DISCLOSURE: Dr. Schmid has received honoraria from and is an advisor or consultant for Pfizer, AstraZeneca, Novartis, Roche, Merck, Boehringer Ingelheim, Bayer, Eisai, Puma, and Celgene; has received institutional research support from AstraZeneca, Genentech/Roche, Oncogenex, Novartis, and Astellas; and his spouse is a consultant for Genentech/Roche. Dr. Curigliano has received honoraria from Ellipses Pharma; had a consulting/advisory role with Roche/Genentech, Pfizer, Novartis, Lilly, Foundation Medicine, Bristol-Myers Squibb, and Samsung; was on a speakers bureau for Roche/Genentech, Pfizer, Novartis, Lilly, Foundation Medicine, and Samsung; and has received travel expenses from Roche/Genentech and Pfizer.
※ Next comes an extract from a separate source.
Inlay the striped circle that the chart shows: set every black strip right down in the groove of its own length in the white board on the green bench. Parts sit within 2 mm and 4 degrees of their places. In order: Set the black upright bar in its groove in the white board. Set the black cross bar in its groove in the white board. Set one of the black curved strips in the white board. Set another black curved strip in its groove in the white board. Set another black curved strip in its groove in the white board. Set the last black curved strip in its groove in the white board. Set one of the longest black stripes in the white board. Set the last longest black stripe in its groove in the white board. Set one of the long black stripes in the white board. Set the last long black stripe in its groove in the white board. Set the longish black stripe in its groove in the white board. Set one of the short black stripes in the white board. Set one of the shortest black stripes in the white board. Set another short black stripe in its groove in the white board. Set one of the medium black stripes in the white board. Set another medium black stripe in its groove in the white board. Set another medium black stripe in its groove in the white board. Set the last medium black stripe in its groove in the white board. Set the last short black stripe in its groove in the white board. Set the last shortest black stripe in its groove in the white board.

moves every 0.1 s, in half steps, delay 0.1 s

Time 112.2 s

1. Schmid P, Cortés J, Dent R, et al: KEYNOTE-522: Phase III study of pembrolizumab + chemotherapy vs placebo + chemo as neoadjuvant treatment, followed by pembrolizumab vs placebo as adjuvant treatment for early triple-negative breast cancer. ESMO Congress 2019. Abstract LBA8_PR. Presented September 29, 2019.
2. Cortés J, Lipatov O, Im S-A, et al: KEYNOTE-119: Phase III study of pembrolizumab versus single-agent chemotherapy for metastatic triple-negative breast cancer. ESMO Congress 2019. Abstract LBA21. Presented September 28, 2019.